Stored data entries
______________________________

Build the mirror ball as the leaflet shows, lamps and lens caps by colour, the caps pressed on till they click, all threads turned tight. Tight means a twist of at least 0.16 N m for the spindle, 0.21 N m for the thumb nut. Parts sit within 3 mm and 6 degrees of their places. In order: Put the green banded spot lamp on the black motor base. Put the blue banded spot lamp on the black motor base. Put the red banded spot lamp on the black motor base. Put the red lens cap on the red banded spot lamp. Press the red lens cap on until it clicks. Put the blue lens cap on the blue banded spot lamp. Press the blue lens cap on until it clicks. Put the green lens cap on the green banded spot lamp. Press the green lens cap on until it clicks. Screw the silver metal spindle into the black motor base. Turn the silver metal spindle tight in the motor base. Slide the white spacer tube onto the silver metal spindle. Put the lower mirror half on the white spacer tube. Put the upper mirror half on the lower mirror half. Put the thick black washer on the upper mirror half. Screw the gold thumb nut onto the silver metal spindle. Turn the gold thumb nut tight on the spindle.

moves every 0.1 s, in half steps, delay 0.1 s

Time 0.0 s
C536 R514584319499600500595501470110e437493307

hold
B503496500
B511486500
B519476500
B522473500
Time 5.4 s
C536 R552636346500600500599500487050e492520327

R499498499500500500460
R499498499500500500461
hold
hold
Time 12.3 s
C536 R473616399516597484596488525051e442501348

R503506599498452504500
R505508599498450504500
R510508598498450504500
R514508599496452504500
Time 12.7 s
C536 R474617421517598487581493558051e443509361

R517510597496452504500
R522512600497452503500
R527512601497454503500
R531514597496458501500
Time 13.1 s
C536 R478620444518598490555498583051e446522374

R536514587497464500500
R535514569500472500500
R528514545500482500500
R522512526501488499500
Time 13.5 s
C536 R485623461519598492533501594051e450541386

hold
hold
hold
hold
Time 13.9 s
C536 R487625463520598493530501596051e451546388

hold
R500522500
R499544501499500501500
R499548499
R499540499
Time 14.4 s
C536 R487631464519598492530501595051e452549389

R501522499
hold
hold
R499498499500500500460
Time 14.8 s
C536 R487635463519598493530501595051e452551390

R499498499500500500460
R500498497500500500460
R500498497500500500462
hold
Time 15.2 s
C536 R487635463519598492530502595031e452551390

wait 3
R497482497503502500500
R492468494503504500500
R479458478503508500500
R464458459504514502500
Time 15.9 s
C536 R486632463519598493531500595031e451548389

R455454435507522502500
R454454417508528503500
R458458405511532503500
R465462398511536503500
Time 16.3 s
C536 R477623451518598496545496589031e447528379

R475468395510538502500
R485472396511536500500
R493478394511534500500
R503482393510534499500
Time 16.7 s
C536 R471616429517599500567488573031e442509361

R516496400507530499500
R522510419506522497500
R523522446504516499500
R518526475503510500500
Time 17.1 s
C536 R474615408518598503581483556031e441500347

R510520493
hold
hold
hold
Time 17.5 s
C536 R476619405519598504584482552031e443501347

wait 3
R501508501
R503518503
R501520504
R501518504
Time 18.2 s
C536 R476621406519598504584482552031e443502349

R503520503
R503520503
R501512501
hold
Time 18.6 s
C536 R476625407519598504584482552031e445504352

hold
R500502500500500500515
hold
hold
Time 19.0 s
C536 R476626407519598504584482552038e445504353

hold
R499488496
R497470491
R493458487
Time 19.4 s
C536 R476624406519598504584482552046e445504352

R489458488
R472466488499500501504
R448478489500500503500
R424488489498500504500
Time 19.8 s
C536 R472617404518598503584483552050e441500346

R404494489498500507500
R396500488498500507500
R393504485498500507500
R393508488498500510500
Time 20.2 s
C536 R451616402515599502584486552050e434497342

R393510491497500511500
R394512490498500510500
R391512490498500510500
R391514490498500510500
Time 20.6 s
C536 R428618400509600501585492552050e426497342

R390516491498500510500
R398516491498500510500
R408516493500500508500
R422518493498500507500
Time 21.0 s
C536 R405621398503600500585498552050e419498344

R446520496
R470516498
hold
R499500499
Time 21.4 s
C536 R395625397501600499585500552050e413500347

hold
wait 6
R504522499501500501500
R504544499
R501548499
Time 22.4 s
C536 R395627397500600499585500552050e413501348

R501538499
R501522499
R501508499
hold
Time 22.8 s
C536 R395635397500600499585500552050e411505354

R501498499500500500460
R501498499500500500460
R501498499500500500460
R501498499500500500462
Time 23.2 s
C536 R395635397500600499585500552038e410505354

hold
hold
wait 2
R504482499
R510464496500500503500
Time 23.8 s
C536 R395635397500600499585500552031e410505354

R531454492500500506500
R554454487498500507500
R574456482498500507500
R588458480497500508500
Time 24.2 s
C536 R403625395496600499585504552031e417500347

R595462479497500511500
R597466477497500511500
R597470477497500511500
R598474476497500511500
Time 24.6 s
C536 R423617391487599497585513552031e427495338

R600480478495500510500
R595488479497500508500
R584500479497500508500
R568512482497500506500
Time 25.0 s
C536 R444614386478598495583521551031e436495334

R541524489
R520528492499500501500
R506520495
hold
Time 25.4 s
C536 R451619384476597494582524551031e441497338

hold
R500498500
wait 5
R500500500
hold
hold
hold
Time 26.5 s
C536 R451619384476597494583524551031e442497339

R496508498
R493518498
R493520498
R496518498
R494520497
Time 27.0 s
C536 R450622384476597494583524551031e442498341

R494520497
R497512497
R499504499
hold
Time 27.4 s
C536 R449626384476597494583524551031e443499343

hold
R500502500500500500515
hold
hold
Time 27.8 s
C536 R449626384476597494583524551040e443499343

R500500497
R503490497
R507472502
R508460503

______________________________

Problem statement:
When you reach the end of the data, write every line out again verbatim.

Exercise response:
Build the mirror ball as the leaflet shows, lamps and lens caps by colour, the caps pressed on till they click, all threads turned tight. Tight means a twist of at least 0.16 N m for the spindle, 0.21 N m for the thumb nut. Parts sit within 3 mm and 6 degrees of their places. In order: Put the green banded spot lamp on the black motor base. Put the blue banded spot lamp on the black motor base. Put the red banded spot lamp on the black motor base. Put the red lens cap on the red banded spot lamp. Press the red lens cap on until it clicks. Put the blue lens cap on the blue banded spot lamp. Press the blue lens cap on until it clicks. Put the green lens cap on the green banded spot lamp. Press the green lens cap on until it clicks. Screw the silver metal spindle into the black motor base. Turn the silver metal spindle tight in the motor base. Slide the white spacer tube onto the silver metal spindle. Put the lower mirror half on the white spacer tube. Put the upper mirror half on the lower mirror half. Put the thick black washer on the upper mirror half. Screw the gold thumb nut onto the silver metal spindle. Turn the gold thumb nut tight on the spindle.

moves every 0.1 s, in half steps, delay 0.1 s

Time 0.0 s
C536 R514584319499600500595501470110e437493307

hold
B503496500
B511486500
B519476500
B522473500
Time 5.4 s
C536 R552636346500600500599500487050e492520327

R499498499500500500460
R499498499500500500461
hold
hold
Time 12.3 s
C536 R473616399516597484596488525051e442501348

R503506599498452504500
R505508599498450504500
R510508598498450504500
R514508599496452504500
Time 12.7 s
C536 R474617421517598487581493558051e443509361

R517510597496452504500
R522512600497452503500
R527512601497454503500
R531514597496458501500
Time 13.1 s
C536 R478620444518598490555498583051e446522374

R536514587497464500500
R535514569500472500500
R528514545500482500500
R522512526501488499500
Time 13.5 s
C536 R485623461519598492533501594051e450541386

hold
hold
hold
hold
Time 13.9 s
C536 R487625463520598493530501596051e451546388

hold
R500522500
R499544501499500501500
R499548499
R499540499
Time 14.4 s
C536 R487631464519598492530501595051e452549389

R501522499
hold
hold
R499498499500500500460
Time 14.8 s
C536 R487635463519598493530501595051e452551390

R499498499500500500460
R500498497500500500460
R500498497500500500462
hold
Time 15.2 s
C536 R487635463519598492530502595031e452551390

wait 3
R497482497503502500500
R492468494503504500500
R479458478503508500500
R464458459504514502500
Time 15.9 s
C536 R486632463519598493531500595031e451548389

R455454435507522502500
R454454417508528503500
R458458405511532503500
R465462398511536503500
Time 16.3 s
C536 R477623451518598496545496589031e447528379

R475468395510538502500
R485472396511536500500
R493478394511534500500
R503482393510534499500
Time 16.7 s
C536 R471616429517599500567488573031e442509361

R516496400507530499500
R522510419506522497500
R523522446504516499500
R518526475503510500500
Time 17.1 s
C536 R474615408518598503581483556031e441500347

R510520493
hold
hold
hold
Time 17.5 s
C536 R476619405519598504584482552031e443501347

wait 3
R501508501
R503518503
R501520504
R501518504
Time 18.2 s
C536 R476621406519598504584482552031e443502349

R503520503
R503520503
R501512501
hold
Time 18.6 s
C536 R476625407519598504584482552031e445504352

hold
R500502500500500500515
hold
hold
Time 19.0 s
C536 R476626407519598504584482552038e445504353

hold
R499488496
R497470491
R493458487
Time 19.4 s
C536 R476624406519598504584482552046e445504352

R489458488
R472466488499500501504
R448478489500500503500
R424488489498500504500
Time 19.8 s
C536 R472617404518598503584483552050e441500346

R404494489498500507500
R396500488498500507500
R393504485498500507500
R393508488498500510500
Time 20.2 s
C536 R451616402515599502584486552050e434497342

R393510491497500511500
R394512490498500510500
R391512490498500510500
R391514490498500510500
Time 20.6 s
C536 R428618400509600501585492552050e426497342

R390516491498500510500
R398516491498500510500
R408516493500500508500
R422518493498500507500
Time 21.0 s
C536 R405621398503600500585498552050e419498344

R446520496
R470516498
hold
R499500499
Time 21.4 s
C536 R395625397501600499585500552050e413500347

hold
wait 6
R504522499501500501500
R504544499
R501548499
Time 22.4 s
C536 R395627397500600499585500552050e413501348

R501538499
R501522499
R501508499
hold
Time 22.8 s
C536 R395635397500600499585500552050e411505354

R501498499500500500460
R501498499500500500460
R501498499500500500460
R501498499500500500462
Time 23.2 s
C536 R395635397500600499585500552038e410505354

hold
hold
wait 2
R504482499
R510464496500500503500
Time 23.8 s
C536 R395635397500600499585500552031e410505354

R531454492500500506500
R554454487498500507500
R574456482498500507500
R588458480497500508500
Time 24.2 s
C536 R403625395496600499585504552031e417500347

R595462479497500511500
R597466477497500511500
R597470477497500511500
R598474476497500511500
Time 24.6 s
C536 R423617391487599497585513552031e427495338

R600480478495500510500
R595488479497500508500
R584500479497500508500
R568512482497500506500
Time 25.0 s
C536 R444614386478598495583521551031e436495334

R541524489
R520528492499500501500
R506520495
hold
Time 25.4 s
C536 R451619384476597494582524551031e441497338

hold
R500498500
wait 5
R500500500
hold
hold
hold
Time 26.5 s
C536 R451619384476597494583524551031e442497339

R496508498
R493518498
R493520498
R496518498
R494520497
Time 27.0 s
C536 R450622384476597494583524551031e442498341

R494520497
R497512497
R499504499
hold
Time 27.4 s
C536 R449626384476597494583524551031e443499343

hold
R500502500500500500515
hold
hold
Time 27.8 s
C536 R449626384476597494583524551040e443499343

R500500497
R503490497
R507472502
R508460503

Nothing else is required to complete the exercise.